Il problema di Giunti
Che succede al "greenpass" russo?
La vicenda Bricofer, come si è conclusa?
Se segui i feeds su cyber security avrai sicuramente sentito parlare di ciò che è accaduto nelle ultime settimane attorno all'azienda italiana Bricofer. Nello specifico io ne parlai su CyberSecurity360, seguendo il link appunto. In sostanza è stato portato a segno un attacco ransomware da parte del gruppo criminale Lockbit 2.0 ai danni della nota azienda di commercio ferramenta e utensileria per la casa e il tempo libero. O meglio, ai danni di tutti i suoi clienti. Come da promessa dei criminal hackers, i dati esfiltrati dal server mirato nell'attacco, sono stati diffusi online e analizzandone il contenuto se ne può riassumere l'entità: nomi, cognomi, scansioni di documenti, numeri di carta fedeltà, dati di residenza, indirizzi email di oltre 13mila clienti sparsi per l'Italia. Infatti alcuni file, comprendono resoconti accentrati di molteplici punti vendita.
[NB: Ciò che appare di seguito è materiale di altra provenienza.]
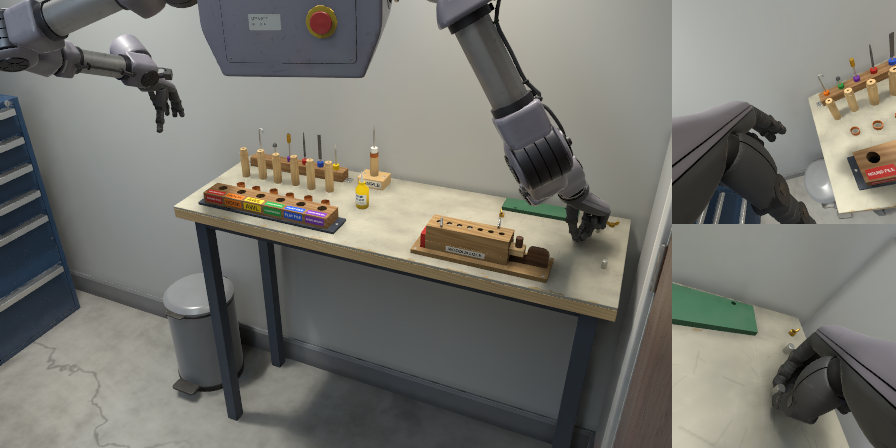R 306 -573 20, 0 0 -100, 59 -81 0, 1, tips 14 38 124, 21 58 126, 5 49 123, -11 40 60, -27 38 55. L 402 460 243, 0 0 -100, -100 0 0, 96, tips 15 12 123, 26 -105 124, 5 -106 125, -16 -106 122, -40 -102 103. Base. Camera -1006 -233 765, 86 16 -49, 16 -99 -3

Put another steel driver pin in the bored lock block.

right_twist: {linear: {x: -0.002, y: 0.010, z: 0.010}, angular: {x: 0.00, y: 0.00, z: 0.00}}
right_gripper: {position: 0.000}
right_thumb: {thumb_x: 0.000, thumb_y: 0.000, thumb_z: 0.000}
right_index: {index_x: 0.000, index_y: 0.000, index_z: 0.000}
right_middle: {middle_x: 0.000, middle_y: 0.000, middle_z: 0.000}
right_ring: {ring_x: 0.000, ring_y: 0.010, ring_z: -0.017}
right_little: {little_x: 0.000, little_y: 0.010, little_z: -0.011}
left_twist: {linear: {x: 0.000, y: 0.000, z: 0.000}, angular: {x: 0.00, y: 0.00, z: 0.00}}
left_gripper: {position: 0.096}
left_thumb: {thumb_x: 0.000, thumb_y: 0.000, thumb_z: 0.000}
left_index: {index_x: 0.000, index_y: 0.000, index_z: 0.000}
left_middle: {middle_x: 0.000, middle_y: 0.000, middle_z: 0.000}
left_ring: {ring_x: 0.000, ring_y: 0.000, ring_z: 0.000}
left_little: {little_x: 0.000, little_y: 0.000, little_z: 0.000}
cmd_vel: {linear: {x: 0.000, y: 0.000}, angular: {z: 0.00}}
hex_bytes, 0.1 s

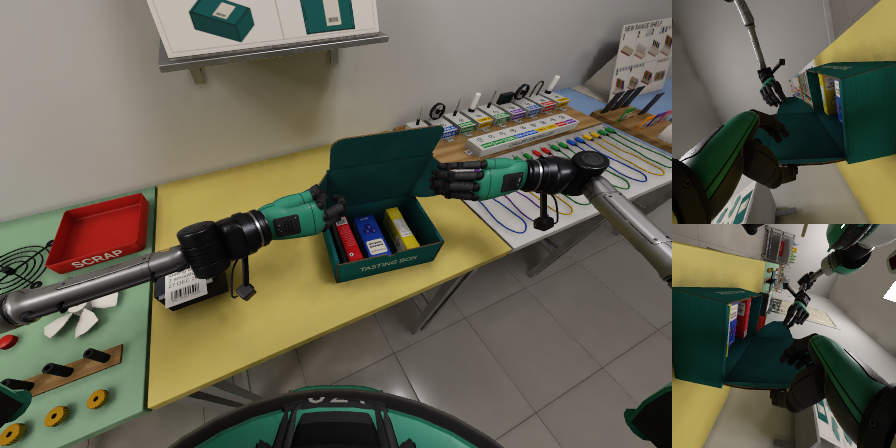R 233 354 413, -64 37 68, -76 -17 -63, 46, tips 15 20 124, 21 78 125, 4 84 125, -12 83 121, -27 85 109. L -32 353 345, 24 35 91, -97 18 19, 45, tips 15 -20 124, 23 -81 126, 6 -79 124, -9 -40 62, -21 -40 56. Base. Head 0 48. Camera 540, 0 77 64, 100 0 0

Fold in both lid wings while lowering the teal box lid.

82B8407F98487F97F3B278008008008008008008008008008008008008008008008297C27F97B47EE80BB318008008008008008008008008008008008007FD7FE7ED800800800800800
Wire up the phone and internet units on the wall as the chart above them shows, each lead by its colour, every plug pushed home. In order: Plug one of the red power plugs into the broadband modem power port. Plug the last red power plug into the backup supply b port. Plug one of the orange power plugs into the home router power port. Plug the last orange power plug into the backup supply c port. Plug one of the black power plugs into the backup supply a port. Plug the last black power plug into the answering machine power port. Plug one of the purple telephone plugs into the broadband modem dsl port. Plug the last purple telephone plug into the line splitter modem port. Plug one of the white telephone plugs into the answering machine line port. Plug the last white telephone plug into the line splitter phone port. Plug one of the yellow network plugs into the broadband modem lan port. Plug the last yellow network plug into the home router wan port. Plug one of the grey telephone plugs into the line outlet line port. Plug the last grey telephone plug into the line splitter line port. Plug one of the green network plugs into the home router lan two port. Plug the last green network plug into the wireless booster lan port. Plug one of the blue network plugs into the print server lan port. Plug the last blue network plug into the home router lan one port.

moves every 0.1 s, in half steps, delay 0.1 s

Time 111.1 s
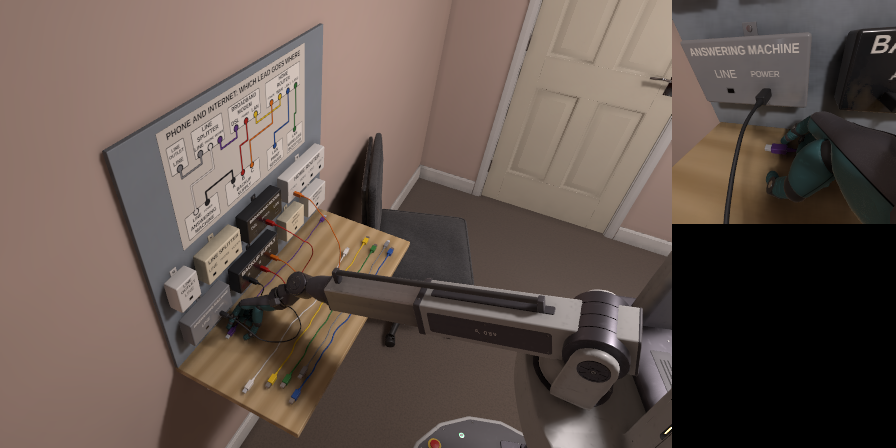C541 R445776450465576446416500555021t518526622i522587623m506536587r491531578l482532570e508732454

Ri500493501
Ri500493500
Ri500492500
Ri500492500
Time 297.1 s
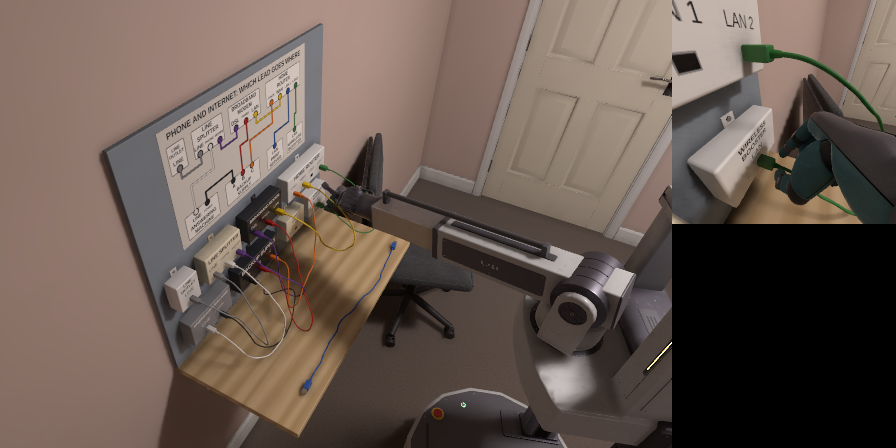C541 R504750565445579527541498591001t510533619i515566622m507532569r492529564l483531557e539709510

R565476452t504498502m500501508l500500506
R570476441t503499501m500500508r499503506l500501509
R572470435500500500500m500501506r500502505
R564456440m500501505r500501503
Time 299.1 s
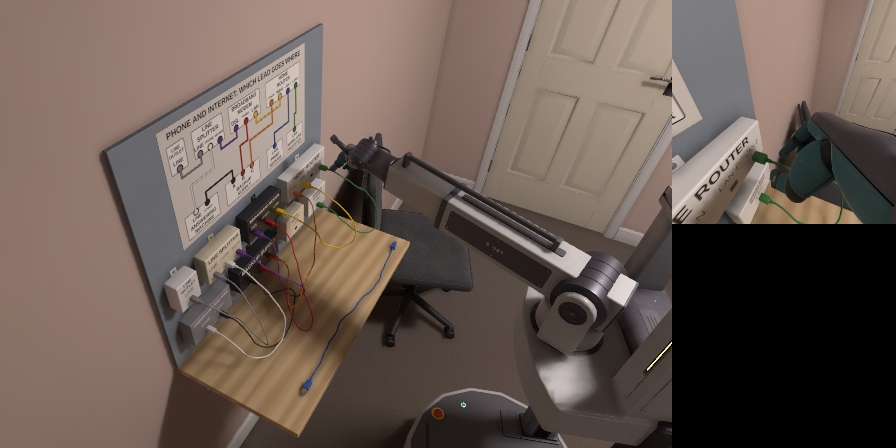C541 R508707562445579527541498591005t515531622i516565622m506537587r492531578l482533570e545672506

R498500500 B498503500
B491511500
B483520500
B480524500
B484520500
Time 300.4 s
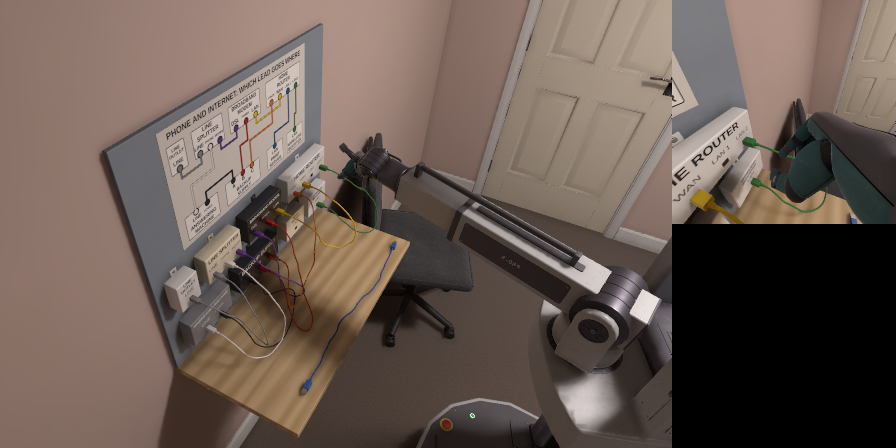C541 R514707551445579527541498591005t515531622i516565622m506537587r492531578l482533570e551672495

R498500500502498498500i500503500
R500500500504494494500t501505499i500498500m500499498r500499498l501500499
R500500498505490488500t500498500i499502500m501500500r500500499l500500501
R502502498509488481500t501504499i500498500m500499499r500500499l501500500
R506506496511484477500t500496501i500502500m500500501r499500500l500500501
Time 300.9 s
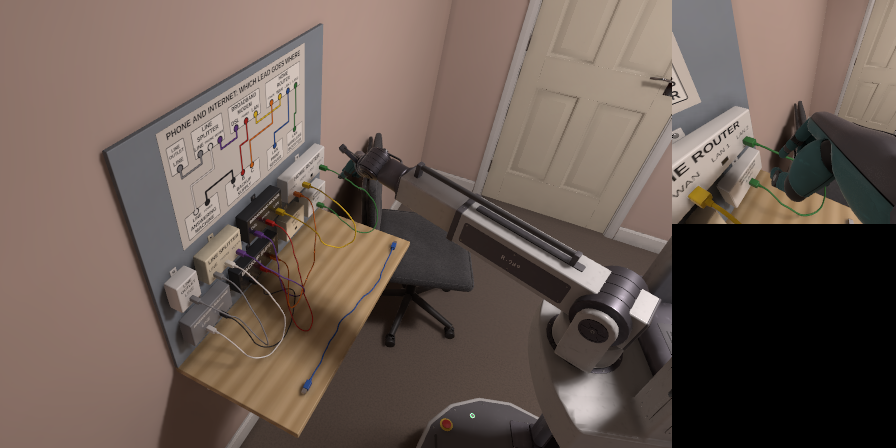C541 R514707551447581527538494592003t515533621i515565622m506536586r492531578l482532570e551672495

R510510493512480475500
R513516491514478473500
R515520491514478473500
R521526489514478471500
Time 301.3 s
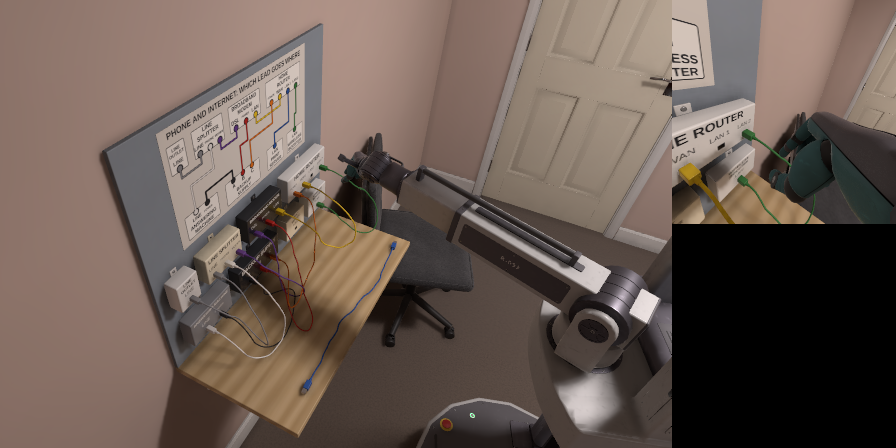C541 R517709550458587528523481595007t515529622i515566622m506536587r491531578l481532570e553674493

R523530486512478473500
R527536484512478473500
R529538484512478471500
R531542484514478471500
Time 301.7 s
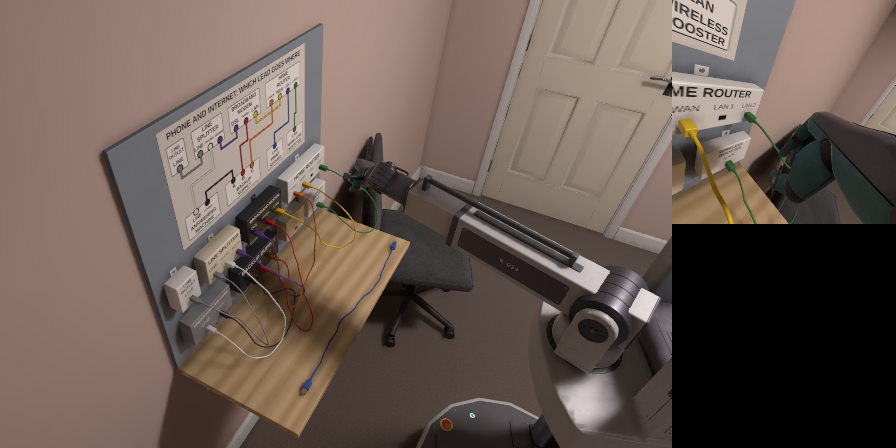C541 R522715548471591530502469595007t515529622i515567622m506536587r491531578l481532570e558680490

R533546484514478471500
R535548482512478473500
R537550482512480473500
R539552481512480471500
Fin qui niente di nuovo. Abbiamo iniziato a parlarne dall'8 gennaio (diffusione dei dati rubati), ancora l'azienda non ha accennato all'argomento. Ho tentato un contatto di persona il 7 gennaio, poi non finalizzato: la risposta attesa non è arrivata e non ho potuto chiarire di persona la posizione dell'azienda. Nessun comunicato. Nel frattempo passano i giorni e le testate giornalistiche e di settore iniziano a coprire la notizia. L'azienda è ancora avvolta nel silenzio: nota bene, i dati rubati sono già online disponibili a tutti.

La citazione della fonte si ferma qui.